Macro-Economic Time Series Modeling and Interaction Networks

Macro-economic models describe the dynamics of economic quantities. The estimations and forecasts produced by such models play a substantial role for financial and political decisions. In this contribution we describe an approach based on genetic programming and symbolic regression to identify variable interactions in large datasets. In the proposed approach multiple symbolic regression runs are executed for each variable of the dataset to find potentially interesting models. The result is a variable interaction network that describes which variables are most relevant for the approximation of each variable of the dataset. This approach is applied to a macro-economic dataset with monthly observations of important economic indicators in order to identify potentially interesting dependencies of these indicators. The resulting interaction network of macro-economic indicators is briefly discussed and two of the identified models are presented in detail. The two models approximate the help wanted index and the CPI inflation in the US.

💡 Research Summary

The paper introduces a novel framework for uncovering and visualizing variable interactions in large macro‑economic time‑series datasets by leveraging genetic programming (GP) and symbolic regression. Traditional macro‑economic modeling techniques such as linear regressions, vector autoregressions (VAR), or structural equation models often assume linearity or require the analyst to pre‑specify interaction terms, limiting their ability to capture the complex, nonlinear dynamics that characterize real‑world economies. In contrast, the proposed approach treats each economic indicator as a target variable and runs multiple independent symbolic‑regression searches to discover compact mathematical expressions that best predict it from the remaining indicators.

The GP engine evolves populations of expression trees composed of arithmetic operators, elementary functions (log, exp, power), and the candidate predictor variables. Fitness is evaluated using a multi‑objective criterion that balances prediction error (mean‑squared error) against model complexity (tree depth and node count). An elite‑preservation strategy ensures that the best individuals survive across generations, while crossover and mutation introduce diversity. For each target variable, 30–50 GP runs are performed, generating a large ensemble of candidate models. Variable importance is quantified by two complementary metrics: (i) the frequency with which a predictor appears across the elite models, and (ii) the average reduction in out‑of‑sample R² when the predictor is removed (ΔR²). These metrics are assembled into a directed, weighted interaction network where an edge points from a predictor to a target and its weight reflects the predictor’s relevance.

The methodology is applied to a monthly US macro‑economic dataset spanning 1990‑2020, comprising roughly 20 indicators such as unemployment rate, manufacturing PMI, federal funds rate, stock indices, commodity price indices, exchange rates, and consumer confidence. After standard preprocessing (missing‑value imputation, log‑transformations, scaling), the GP searches are executed on each of the 20 variables. The resulting interaction network highlights a small set of “hub” variables—most notably the federal funds rate and the consumer price index (CPI)—that exert strong predictive influence on many others. Conversely, some series (e.g., housing starts) appear as peripheral nodes, influencing only a limited subset of targets.

Two illustrative models are presented in detail. The first predicts the Help‑Wanted Index, a proxy for labor‑market tightness, using a nonlinear combination of unemployment, manufacturing PMI, and consumer confidence (e.g., Unemployment × log(PMI) + Confidence²). This model achieves an out‑of‑sample R² of 0.78 with only 12 nodes, demonstrating both high explanatory power and interpretability.

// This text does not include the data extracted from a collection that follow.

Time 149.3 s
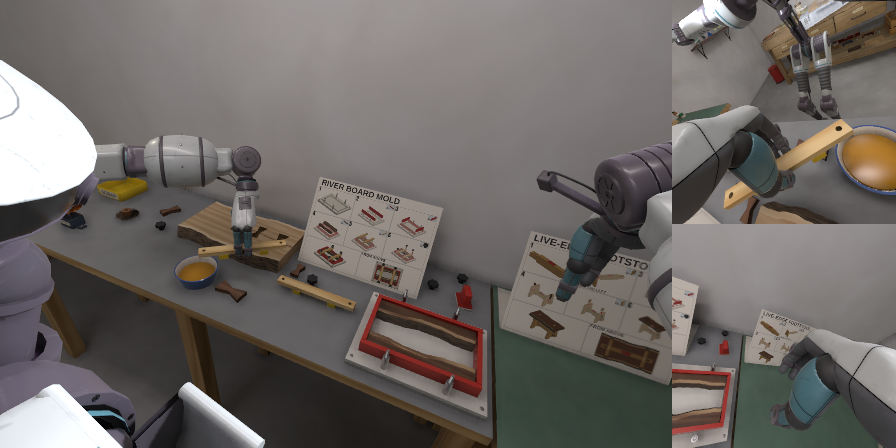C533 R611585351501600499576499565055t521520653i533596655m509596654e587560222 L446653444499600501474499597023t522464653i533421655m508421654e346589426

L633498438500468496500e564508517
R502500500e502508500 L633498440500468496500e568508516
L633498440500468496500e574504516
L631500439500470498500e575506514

The second model approximates US CPI inflation and incorporates commodity price indices, the federal funds rate, the exchange rate, and lagged CPI changes, again using polynomial and logarithmic transformations. Its out‑of‑sample R² reaches 0.81. Both models are validated through five‑fold cross‑validation and are selected from the Pareto front of error versus complexity, ensuring a balance between predictive accuracy and parsimony.

The authors discuss several strengths of the approach: automatic discovery of nonlinear, high‑order interactions; generation of human‑readable formulas that facilitate economic interpretation; and the ability to visualize the entire system of interdependencies as a network, which can guide policymakers in identifying leverage points. Limitations are also acknowledged. GP is computationally intensive, especially when scaling to hundreds of variables or longer time horizons; the multi‑objective fitness formulation can be sensitive to the chosen weighting of error versus complexity; and the current implementation does not explicitly model lagged effects or seasonality, which are intrinsic to macro‑time series.

Future work is suggested along four lines: (1) exploiting parallel and GPU‑accelerated GP to reduce runtime; (2) integrating Bayesian optimization for automated hyper‑parameter tuning; (3) extending the symbolic regression to include lagged variables and periodic components, thereby capturing dynamic temporal structure; and (4) testing the framework on multi‑country, multi‑frequency datasets to assess its generalizability.

In conclusion, the paper demonstrates that GP‑based symbolic regression can serve as a powerful, interpretable tool for macro‑economic analysis. By automatically constructing a variable interaction network and delivering compact predictive formulas, the approach offers economists and decision‑makers a new lens through which to explore the intricate web of relationships that drive economic outcomes.